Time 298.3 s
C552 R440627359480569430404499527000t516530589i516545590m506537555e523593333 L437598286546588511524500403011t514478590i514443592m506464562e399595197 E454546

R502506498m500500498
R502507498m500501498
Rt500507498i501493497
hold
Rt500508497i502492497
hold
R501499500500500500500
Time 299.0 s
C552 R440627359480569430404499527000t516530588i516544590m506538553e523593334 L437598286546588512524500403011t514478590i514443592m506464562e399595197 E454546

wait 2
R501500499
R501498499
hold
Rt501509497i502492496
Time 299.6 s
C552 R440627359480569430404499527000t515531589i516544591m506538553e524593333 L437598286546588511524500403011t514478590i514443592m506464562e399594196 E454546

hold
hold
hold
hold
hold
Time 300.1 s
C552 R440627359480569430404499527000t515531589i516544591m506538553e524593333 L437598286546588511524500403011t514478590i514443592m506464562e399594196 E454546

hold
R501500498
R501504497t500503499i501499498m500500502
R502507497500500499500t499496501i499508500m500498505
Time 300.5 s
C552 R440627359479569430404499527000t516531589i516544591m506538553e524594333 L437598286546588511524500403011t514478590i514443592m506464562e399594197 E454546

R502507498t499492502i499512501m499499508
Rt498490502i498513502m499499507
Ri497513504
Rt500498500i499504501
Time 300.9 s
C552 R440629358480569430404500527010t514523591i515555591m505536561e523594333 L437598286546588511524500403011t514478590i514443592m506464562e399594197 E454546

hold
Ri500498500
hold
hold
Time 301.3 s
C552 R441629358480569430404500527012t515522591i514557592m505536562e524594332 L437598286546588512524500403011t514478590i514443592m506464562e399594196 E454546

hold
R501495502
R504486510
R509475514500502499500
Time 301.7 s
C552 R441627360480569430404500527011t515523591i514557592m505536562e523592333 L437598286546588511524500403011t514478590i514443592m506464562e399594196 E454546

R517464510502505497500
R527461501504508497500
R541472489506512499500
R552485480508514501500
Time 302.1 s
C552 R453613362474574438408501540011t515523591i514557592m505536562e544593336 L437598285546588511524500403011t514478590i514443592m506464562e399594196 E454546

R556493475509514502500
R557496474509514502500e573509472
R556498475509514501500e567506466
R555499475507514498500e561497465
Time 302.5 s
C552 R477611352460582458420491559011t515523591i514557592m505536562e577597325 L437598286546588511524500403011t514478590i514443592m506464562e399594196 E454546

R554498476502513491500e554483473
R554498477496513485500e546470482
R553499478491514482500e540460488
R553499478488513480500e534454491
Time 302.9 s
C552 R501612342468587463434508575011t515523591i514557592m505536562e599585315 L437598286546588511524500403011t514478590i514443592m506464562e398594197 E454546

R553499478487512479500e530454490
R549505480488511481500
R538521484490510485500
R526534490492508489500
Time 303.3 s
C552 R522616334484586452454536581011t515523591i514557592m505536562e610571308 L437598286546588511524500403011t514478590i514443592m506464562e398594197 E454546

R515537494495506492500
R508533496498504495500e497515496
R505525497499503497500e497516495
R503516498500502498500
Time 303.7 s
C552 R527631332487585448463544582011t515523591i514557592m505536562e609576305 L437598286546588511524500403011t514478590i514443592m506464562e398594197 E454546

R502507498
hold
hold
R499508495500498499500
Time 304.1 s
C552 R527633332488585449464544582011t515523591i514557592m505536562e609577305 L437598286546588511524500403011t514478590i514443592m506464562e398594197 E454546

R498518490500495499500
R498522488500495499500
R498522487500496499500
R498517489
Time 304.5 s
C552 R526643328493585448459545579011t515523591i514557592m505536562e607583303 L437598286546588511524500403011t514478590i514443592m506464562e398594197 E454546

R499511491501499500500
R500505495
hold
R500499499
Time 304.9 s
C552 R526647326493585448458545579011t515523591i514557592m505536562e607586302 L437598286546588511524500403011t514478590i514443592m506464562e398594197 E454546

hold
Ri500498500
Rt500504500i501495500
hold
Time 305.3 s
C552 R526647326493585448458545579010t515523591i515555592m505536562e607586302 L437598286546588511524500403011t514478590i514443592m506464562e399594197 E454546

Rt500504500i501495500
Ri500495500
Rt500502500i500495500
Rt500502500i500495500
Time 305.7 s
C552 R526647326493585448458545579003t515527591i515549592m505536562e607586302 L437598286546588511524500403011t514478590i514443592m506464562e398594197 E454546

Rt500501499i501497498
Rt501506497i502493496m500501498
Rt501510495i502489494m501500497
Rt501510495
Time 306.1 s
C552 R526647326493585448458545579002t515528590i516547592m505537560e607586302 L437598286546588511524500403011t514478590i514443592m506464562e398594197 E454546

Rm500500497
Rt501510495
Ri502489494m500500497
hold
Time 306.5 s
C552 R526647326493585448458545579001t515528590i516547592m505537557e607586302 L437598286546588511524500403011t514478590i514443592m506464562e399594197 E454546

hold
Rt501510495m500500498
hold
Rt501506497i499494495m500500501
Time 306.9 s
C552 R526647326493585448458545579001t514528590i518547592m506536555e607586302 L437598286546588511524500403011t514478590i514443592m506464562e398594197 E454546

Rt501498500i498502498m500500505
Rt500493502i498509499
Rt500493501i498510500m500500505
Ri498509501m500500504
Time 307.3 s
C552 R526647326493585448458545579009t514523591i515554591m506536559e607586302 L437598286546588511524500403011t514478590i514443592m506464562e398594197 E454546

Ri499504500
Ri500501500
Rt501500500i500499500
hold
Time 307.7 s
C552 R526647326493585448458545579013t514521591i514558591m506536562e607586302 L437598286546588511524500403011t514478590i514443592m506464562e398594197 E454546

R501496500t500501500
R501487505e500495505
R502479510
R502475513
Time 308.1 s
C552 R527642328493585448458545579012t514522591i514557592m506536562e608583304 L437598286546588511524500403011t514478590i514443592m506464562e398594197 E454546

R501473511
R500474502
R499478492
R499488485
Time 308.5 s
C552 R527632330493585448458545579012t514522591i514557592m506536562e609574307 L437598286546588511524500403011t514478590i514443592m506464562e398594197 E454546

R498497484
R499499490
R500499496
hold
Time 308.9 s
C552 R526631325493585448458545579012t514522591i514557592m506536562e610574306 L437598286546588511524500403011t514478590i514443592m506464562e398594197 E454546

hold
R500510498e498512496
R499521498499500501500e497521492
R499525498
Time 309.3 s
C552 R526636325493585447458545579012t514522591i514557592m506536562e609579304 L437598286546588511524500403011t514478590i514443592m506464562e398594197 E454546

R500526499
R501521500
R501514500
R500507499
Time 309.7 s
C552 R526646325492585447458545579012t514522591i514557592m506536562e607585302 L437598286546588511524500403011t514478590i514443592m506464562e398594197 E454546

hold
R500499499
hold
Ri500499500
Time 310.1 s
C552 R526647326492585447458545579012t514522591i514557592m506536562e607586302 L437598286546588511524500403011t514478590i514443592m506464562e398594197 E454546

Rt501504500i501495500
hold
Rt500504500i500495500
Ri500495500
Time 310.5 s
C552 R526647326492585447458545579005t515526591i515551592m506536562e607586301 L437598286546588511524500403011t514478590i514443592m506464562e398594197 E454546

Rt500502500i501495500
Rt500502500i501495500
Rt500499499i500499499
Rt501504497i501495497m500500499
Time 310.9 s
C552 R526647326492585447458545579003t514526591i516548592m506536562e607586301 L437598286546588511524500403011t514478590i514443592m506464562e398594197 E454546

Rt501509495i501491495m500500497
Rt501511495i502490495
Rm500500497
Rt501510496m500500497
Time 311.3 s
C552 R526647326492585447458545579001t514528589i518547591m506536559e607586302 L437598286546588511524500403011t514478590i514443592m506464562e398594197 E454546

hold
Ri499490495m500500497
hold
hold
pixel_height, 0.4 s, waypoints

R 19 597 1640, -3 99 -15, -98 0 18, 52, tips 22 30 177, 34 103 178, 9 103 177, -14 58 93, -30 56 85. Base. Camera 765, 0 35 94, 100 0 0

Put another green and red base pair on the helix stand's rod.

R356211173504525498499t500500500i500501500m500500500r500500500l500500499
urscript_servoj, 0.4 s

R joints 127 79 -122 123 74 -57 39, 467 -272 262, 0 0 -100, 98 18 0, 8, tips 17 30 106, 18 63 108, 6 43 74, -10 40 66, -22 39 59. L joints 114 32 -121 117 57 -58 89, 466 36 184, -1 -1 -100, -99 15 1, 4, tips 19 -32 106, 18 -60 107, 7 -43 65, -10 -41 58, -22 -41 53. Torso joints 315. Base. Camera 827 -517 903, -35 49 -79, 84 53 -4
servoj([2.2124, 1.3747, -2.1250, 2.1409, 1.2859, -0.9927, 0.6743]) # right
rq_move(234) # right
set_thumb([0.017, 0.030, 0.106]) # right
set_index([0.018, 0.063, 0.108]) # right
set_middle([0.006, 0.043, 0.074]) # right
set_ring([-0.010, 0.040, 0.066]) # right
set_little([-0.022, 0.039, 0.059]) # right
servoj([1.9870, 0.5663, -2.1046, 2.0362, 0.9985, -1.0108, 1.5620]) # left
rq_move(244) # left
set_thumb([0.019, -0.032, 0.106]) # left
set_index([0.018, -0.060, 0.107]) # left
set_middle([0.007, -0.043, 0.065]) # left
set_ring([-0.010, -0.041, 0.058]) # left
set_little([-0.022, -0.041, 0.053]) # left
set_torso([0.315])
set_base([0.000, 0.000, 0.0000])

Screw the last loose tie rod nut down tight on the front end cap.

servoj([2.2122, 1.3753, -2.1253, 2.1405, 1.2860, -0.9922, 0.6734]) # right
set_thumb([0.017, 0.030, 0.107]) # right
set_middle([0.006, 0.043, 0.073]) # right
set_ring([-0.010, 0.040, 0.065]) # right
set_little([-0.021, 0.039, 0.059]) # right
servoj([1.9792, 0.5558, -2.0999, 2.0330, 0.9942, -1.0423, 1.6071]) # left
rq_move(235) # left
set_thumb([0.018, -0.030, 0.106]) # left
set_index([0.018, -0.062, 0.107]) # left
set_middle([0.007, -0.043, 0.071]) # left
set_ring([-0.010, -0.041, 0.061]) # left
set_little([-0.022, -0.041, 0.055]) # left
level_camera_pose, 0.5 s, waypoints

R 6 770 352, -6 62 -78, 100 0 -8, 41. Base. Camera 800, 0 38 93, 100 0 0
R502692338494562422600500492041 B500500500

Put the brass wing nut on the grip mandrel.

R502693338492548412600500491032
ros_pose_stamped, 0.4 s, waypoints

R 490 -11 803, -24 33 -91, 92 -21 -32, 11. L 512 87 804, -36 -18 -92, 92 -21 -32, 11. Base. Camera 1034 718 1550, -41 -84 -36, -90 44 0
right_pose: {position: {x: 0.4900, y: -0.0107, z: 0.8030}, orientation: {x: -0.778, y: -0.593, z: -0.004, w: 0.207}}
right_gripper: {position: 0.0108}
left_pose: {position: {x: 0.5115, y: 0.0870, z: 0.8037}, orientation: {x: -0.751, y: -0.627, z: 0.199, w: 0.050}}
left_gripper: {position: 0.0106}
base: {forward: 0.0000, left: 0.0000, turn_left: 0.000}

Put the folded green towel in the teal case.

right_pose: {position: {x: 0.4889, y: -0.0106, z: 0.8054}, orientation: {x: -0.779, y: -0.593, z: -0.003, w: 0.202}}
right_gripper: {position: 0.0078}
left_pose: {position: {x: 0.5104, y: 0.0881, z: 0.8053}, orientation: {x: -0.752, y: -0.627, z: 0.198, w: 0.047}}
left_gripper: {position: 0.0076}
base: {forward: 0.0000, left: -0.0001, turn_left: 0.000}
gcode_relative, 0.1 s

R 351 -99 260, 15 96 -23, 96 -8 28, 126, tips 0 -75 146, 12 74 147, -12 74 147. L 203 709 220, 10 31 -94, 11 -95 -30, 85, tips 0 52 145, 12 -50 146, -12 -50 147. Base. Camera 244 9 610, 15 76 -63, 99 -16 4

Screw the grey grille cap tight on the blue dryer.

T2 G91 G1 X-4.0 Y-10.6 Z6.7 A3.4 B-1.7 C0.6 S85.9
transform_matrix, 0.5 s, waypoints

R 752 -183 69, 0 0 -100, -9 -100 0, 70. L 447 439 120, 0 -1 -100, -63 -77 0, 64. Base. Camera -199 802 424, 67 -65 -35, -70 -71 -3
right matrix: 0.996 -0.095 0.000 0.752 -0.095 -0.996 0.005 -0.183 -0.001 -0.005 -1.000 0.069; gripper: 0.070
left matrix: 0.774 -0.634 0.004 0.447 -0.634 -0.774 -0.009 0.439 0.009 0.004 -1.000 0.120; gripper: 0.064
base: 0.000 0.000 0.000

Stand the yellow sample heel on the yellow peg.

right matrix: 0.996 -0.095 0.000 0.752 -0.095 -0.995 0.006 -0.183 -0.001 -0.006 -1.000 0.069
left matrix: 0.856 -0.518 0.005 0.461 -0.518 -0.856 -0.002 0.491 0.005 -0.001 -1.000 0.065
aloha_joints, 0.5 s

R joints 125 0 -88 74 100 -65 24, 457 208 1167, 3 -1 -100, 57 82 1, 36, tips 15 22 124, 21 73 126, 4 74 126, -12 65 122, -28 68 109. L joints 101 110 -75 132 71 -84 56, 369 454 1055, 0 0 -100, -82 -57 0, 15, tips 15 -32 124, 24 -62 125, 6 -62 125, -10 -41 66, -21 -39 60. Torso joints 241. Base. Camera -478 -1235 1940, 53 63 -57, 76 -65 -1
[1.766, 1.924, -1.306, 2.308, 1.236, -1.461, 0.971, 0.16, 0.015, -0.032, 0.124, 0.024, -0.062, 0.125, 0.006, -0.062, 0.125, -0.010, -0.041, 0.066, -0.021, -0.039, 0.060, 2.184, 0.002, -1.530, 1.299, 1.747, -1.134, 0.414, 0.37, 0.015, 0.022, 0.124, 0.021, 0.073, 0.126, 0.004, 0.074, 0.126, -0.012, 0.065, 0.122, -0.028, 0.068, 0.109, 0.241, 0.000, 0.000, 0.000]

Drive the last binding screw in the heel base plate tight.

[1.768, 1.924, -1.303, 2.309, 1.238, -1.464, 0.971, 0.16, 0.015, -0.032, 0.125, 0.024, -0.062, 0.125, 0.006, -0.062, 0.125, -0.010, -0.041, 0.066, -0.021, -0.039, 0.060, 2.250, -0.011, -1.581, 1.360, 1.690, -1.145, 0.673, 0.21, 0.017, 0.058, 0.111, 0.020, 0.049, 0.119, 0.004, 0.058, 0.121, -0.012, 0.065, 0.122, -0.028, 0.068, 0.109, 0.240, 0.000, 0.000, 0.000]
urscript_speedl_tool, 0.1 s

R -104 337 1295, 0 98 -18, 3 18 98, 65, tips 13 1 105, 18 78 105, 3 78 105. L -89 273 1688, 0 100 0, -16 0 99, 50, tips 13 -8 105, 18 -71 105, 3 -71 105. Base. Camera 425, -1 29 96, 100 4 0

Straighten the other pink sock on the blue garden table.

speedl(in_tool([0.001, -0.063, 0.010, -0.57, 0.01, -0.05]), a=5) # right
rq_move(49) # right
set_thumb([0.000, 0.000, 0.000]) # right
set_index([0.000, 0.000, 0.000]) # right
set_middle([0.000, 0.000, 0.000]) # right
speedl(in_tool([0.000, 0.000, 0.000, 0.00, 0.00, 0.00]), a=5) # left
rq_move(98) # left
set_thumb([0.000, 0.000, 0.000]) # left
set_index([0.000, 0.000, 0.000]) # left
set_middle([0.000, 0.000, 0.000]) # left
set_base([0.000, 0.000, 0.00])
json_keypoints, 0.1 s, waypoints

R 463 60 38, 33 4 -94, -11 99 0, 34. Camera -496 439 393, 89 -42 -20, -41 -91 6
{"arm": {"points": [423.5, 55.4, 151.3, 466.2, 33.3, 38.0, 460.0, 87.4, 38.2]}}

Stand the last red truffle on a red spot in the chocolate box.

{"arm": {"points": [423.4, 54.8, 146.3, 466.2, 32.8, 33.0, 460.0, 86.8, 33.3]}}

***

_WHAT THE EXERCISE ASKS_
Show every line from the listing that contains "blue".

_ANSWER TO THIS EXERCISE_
Screw the grey grille cap tight on the blue dryer.
Straighten the other pink sock on the blue garden table.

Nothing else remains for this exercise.